SRS, pasien Von Willebrand Disease (VWD) berusia 17 tahun, bercerita ia didiagnosis Von Wollebrand Disease pada usia 7 tahun. Saat itu, terjadi perdarahan di gigi, gusi, dan terjadi lebam di beberapa bagian tubuh. Gejalanya yang ringan, membuat penyakit saya ini sulit didiagnosis, dan tidak terdeteksi. Tapi akhirnya ketahuan VWD di rumah sakit besar pemerintah, dan sejauh ini ia telah menjalankan pengobatan yang baik di rumah sakit tersebut. Mulai dari cryoprecipitate, transfuse darah, sampai dengan terapi faktor. Keterbatasan fasilitas diagnostik dan minimnya edukasi membuat pasien VWD tidak mendapatkan penanganan yang tepat waktu. "Oleh karena itu ke depannya saya berharap, VWD dapat lebih banyak dikenal oleh masyarakat, agar dapat dideteksi lebih dini dan mendapatkan penanganan yang lebih baik; serta pengobatan di Indonesia menjadi lebih mudah, baik di rumah sakit pemerintah maupun swasta. Jadi, tenaga kesehatan dapat mendeteksi lebih dini, pengobatannya tersedia, dan terjangkau (ditanggung oleh BPJS),” kata SR.
Shinta Caroline, Head of Oncology & Rare Disease Business Unit PT Takeda Indonesia, menambahkan bahwa perjalanan para pasien dan keluarga penyandang hemofilia penuh tantangan. Ia pun berkomitmen menjadi mitra jangka panjang dalam meningkatkan layanan kesehatan. "Bersama HMHI dan para tenaga medis, kami ingin meningkatkan kesadaran masyarakat, agar penyakit ini bisa dikenali lebih awal, didiagnosa dengan tepat,dan penyandang bisa mendapatkan pengobatan yang sesuai, sehingga perdarahan pada pasien hemofilia dapat ditangani dengan baik dan dapat dicegah keparahannya,” kata Shinta.

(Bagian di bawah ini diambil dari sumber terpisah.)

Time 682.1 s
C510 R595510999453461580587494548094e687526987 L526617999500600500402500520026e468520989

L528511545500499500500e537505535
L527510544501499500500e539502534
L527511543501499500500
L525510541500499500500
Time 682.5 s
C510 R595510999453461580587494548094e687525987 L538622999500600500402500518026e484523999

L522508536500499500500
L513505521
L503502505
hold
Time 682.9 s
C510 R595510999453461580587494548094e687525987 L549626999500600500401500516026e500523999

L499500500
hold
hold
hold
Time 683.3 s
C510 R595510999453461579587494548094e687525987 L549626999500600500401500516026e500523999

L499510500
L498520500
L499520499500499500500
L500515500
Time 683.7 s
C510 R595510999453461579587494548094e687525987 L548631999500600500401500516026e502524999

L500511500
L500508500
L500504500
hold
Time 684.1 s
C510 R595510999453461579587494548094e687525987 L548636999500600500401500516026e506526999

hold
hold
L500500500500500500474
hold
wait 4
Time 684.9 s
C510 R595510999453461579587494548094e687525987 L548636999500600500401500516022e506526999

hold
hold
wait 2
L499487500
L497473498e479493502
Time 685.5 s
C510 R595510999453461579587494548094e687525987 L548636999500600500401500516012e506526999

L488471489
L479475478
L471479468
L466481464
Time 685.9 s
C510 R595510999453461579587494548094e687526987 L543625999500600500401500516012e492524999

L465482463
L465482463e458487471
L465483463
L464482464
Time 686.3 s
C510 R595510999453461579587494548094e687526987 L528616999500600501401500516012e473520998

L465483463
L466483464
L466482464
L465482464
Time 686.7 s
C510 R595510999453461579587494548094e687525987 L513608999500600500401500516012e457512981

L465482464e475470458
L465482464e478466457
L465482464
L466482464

Pentingnya advokasi hemofilia, VWD, serta penyakit perdarahan lainnya, terutama dalam peningkatan kesadaran dan tatalaksana penyakit, menggerakkan HMHI untuk meluncurkan kembali situs resmi HMHI dengan tampilan dan fitur baru yang lebih interaktif dan informatif. Di situs ini pasien dan masyarakat dapat menemukan berbagai informasi edukatif seputar hemofilia dan penyakit perdarahan lain, termasuk cerita inspiratif dari para pasien. Tidak hanya itu, pasien dan keluarganya juga bisa menemukan “Teman Hemofilia” yang berada di sekitar mereka, serta mendapatkan akses kontak HMHI untuk memperoleh dukungan dalam menghadapi perjalanan penyakitnya.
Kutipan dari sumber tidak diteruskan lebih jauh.